Хотя мы активно используем непрерывный NB-дистрибутив, мы ничего явно не опубликовали. Статьи, приведенные ниже, объясняют подход NB к геномным данным, но не обсуждают непрерывное распределение NB в явном виде.
Таким образом, я не удивлен, что статья, которую вы изучаете, получила разумные результаты из непрерывной версии NB PDF, потому что это также наш опыт. Ключевым требованием является то, что мы должны правильно моделировать средние и дисперсии, и это будет хорошо, если данные, целочисленные или нет, демонстрируют ту же форму квадратичного отношения средней дисперсии, что и распределение NB.
Ссылки
Робинсон М. и Смит Г.К. (2008). Небольшая выборочная оценка отрицательной биномиальной дисперсии с приложениями к данным SAGE . Биостатистика 9, 321-332.
Робинсон, MD, и Смит, GK (2007). Модерируемые статистические тесты для оценки различий в количестве меток . Биоинформатика 23, 2881-2887.
Маккарти, DJ, Чен, Y, Смит, GK (2012).
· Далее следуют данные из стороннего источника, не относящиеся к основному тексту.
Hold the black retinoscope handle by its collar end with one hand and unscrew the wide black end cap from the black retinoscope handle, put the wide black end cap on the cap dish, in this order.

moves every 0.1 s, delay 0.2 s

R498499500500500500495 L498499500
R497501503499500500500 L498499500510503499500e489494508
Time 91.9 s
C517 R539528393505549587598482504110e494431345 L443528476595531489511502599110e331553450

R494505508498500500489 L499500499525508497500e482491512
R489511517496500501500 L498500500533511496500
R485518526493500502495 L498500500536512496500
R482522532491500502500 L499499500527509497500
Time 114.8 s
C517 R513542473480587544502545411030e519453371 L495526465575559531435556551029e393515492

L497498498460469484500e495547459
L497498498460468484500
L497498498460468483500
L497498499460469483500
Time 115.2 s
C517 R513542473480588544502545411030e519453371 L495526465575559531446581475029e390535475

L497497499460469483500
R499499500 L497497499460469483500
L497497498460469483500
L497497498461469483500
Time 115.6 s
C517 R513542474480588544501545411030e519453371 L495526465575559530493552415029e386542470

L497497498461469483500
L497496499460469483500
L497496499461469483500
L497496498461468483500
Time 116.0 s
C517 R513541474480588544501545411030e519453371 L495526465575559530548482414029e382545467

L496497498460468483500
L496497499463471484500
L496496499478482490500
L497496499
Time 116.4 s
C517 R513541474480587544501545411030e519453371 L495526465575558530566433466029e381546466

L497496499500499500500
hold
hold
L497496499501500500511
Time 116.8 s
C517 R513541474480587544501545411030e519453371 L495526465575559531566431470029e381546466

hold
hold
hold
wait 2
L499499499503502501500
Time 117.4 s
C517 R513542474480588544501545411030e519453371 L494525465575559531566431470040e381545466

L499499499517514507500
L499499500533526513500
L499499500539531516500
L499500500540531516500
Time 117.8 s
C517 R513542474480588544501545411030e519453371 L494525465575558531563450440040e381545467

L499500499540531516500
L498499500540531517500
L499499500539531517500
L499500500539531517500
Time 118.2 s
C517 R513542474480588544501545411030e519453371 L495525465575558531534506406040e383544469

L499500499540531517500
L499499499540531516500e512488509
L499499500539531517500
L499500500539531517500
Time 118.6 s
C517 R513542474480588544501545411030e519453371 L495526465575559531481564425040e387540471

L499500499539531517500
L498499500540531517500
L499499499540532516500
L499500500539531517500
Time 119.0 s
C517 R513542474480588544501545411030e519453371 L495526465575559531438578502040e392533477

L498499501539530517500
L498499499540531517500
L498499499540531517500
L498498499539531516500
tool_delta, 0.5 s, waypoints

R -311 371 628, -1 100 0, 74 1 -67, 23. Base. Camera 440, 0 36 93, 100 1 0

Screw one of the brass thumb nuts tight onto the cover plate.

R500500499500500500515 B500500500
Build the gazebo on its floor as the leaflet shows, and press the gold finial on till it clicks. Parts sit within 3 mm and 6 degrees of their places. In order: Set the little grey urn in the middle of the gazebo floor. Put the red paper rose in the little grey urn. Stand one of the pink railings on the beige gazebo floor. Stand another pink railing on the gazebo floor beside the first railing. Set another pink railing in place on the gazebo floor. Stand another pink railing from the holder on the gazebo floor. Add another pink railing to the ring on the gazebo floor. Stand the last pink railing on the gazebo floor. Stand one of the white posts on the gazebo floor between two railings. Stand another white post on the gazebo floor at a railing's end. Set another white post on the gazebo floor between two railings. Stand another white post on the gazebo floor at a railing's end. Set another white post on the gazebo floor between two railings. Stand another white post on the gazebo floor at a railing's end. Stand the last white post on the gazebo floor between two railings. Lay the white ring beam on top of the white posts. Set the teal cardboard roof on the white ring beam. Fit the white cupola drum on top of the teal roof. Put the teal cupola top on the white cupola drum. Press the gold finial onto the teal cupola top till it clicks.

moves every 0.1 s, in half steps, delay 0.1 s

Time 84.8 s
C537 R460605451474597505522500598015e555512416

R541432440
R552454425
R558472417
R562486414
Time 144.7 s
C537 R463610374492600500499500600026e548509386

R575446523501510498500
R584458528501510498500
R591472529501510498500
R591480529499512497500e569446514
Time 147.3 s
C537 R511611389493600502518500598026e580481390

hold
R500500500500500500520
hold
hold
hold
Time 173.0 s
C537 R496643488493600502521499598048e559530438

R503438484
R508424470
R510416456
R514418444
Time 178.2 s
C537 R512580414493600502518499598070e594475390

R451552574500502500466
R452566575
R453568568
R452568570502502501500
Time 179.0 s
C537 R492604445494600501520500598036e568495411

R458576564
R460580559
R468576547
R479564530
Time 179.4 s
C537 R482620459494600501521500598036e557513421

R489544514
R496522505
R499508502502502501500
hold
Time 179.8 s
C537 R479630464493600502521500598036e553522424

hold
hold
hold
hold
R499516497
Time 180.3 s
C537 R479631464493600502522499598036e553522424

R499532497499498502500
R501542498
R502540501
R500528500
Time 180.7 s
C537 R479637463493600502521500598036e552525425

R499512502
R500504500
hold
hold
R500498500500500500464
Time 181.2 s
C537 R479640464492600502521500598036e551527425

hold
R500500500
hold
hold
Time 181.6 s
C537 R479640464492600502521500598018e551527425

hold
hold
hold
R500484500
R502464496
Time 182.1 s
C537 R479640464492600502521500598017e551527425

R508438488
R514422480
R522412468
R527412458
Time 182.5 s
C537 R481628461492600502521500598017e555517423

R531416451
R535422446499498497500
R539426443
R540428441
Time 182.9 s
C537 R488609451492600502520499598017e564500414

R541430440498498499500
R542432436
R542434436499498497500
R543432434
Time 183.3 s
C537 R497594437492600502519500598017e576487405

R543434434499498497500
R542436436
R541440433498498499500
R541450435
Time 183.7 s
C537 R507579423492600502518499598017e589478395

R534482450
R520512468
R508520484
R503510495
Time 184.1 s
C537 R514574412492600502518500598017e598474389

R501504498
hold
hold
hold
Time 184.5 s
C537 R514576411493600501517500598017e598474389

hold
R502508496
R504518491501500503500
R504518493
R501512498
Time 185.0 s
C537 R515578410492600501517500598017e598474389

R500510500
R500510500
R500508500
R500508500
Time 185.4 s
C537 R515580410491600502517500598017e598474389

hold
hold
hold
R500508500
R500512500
Анализ дифференциальной экспрессии многофакторных экспериментов RNA-Seq в отношении биологической изменчивости . Исследование нуклеиновых кислот 40, 4288-4297.
Chen, Y, Lun, ATL и Smyth, GK (2014). Анализ дифференциальной экспрессии сложных экспериментов RNA-seq с использованием edgeR. В: Статистический анализ данных о последовательностях следующего поколения, Сомнатх Датта и Даниэль С. Неттлтон (ред.), Спрингер, Нью-Йорк, стр. 51–74. Препринт
Лун, ATL, Чен, Y, и Смит, GK (2016). Это DE-licious: рецепт для анализа дифференциальной экспрессии экспериментов RNA-seq с использованием методов квази-правдоподобия в edgeR. Методы в молекулярной биологии 1418, 391-416. Препринт
Chen Y, Lun ATL и Smyth, GK (2016). От чтения к генам к путям: дифференциальный анализ экспрессии экспериментов RNA-Seq с использованием Rsubread и квази-правдоподобного конвейера edgeR . F1000, исследование 5, 1438.